Photography by Paul Buceta

If you’ve ever seen Olympic ice dancer Tessa Virtue in action, you know she makes the virtually impossible look easy. Alongside lifelong skating partner Scott Moir, the duo demonstrates elegance and grace while executing spins and lifts with unwavering precision. It’s so seamless, it can be easy to underestimate how physically strong and athletic these two have to be to do what they do every day, whether it’s in practice, competition, or performing in shows around the world.
While years of experience and practice lend themselves to her on-ice perfection, Tessa’s poise, power, and control are largely a result of her off-ice training program. To score some of these skills (and those abs) for ourselves, we turned to Tessa’s strength and conditioning coach Jaime Sochansky-Livingston, CSCS, athletic therapist and co-founder of Reconditioning HQ in Montreal, Canada. She put together this routine for STRONG that not only improves explosiveness, stability, and strength, but also focuses on goals required for Tessa’s performance such as posture, breathing, and “a gymnast’s power with a dancer’s grace.”
“For figure skating, and Tessa specifically, we kept in mind these goals when addressing her off-ice gym training program,” says Sochansky-Livingston. “There is a necessity for single-leg stance control, power, and decelerative capacity, so most exercises were given with each leg in mind.”
How to: Aim for two rounds of the following, making sure to take an ample rest period between rounds.

SINGLE-LEG DROP SQUAT
REPS: 8-12 per side
SETUP: Begin standing on one foot with your hands together in front of your chest. Allow the opposite foot to hang directly below the pelvis, relaxed (A).
ACTION: Drop as quickly as you can into a single-leg squat position and “catch” yourself there (B). Hold for 1-2 seconds, then rise slowly back up to single-leg standing position and repeat.

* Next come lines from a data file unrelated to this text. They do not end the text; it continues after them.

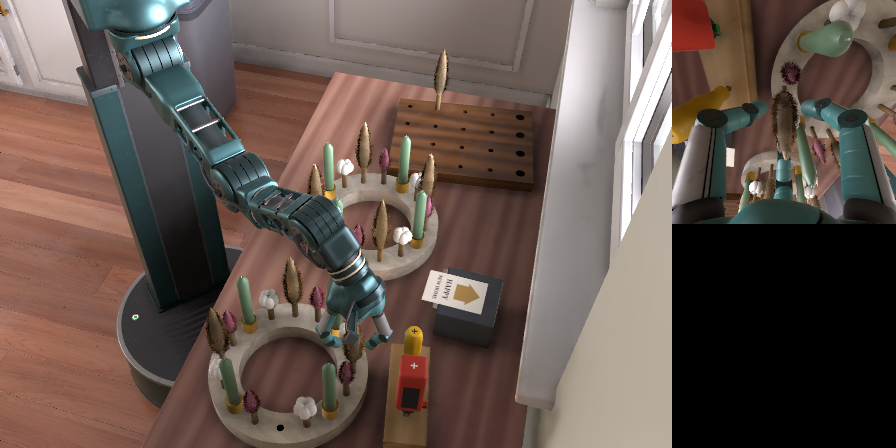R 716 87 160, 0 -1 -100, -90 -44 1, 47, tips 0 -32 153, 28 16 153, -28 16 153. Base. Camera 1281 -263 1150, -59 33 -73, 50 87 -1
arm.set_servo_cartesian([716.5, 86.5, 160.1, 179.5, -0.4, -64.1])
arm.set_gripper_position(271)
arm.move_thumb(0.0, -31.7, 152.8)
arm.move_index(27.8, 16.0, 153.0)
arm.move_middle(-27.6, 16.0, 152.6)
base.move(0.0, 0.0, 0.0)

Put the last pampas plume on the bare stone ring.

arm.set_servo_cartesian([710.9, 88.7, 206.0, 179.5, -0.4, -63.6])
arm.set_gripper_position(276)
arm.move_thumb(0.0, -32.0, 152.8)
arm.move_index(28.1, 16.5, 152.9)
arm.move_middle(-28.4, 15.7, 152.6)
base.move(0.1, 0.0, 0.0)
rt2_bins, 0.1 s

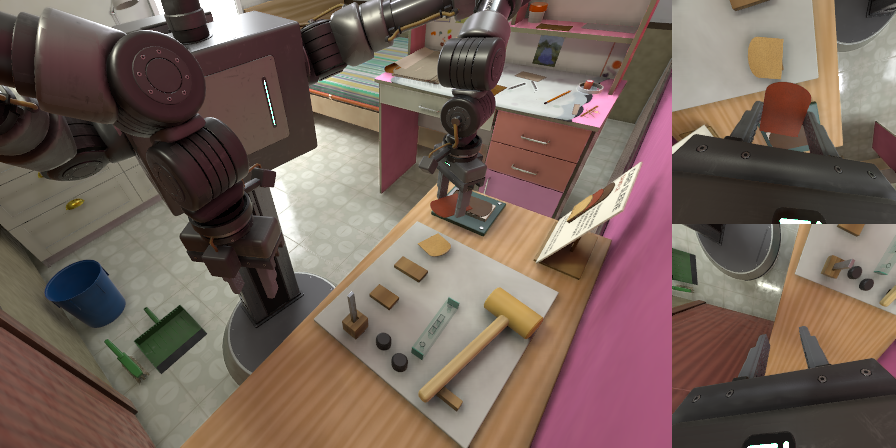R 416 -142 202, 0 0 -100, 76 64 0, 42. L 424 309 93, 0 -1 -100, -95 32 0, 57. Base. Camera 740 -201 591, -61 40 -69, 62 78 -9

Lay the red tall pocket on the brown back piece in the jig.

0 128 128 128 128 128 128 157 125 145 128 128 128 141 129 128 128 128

STABILITY BALL SINGLE-LEG PULL-IN
REPS: 6-12 per side
SETUP: Begin in a full push-up position with hands on the floor and shins on a stability ball. Lift one knee to the chest to attain start position (A).
ACTION: Roll the ball towards you by bringing the knee towards the chest, as the opposite leg extends back to a straight position in the air (B). Return to the start position, repeat. Complete all reps, then switch legs.

STABILITY BALL ROTATING SINGLE-ARM PRESS
REPS: 6-10 per side
SETUP: Begin with your upper body supported on a stability ball with both feet on the floor, knees bent. Hold a dumbbell in each hand with arms extended above your chest (A).
ACTION: Bend one arm to lower the dumbbell down to the side while rotating your upper body and pressing the opposite dumbbell higher (B). Reverse the motion and rotate in the opposite direction, switching arms. Repeat for all reps.

TURKISH GET-UP
REPS: 4-6 per side
SETUP: Begin by lying on the floor with one hand holding a kettlebell straight up to the ceiling with the leg on the same side bent. The opposite leg and arm are straight and flat on the floor (A).
ACTION: (Perform the following step-by-step) Keeping the kettlebell pressed to the ceiling, come up onto your opposite forearm (B). Press up from the elbow onto the hand so your torso is fully upright (C). Raise your hips off the floor so you are supported by your arm and opposite foot. Sweep the straight leg under your body to come into a half-kneeling position (D). Lift your hand from the floor, then come to a full standing position (E). Reverse the order of movements to return to the starting position. Complete all reps, then repeat on the other side.

SINGLE-LEG ROMANIAN DEADLIFT
REPS: 8-12 per side
SETUP: Stand with your weight in one leg, the opposite foot lifted and held slightly behind you. Hold dumbbells if desired (A).
ACTION: Keeping your pelvis square to your front, hinge from the hips and tip your torso forward as far as you can while keeping the rest of your body straight and pelvis square. Raise back up to the starting position and repeat (B).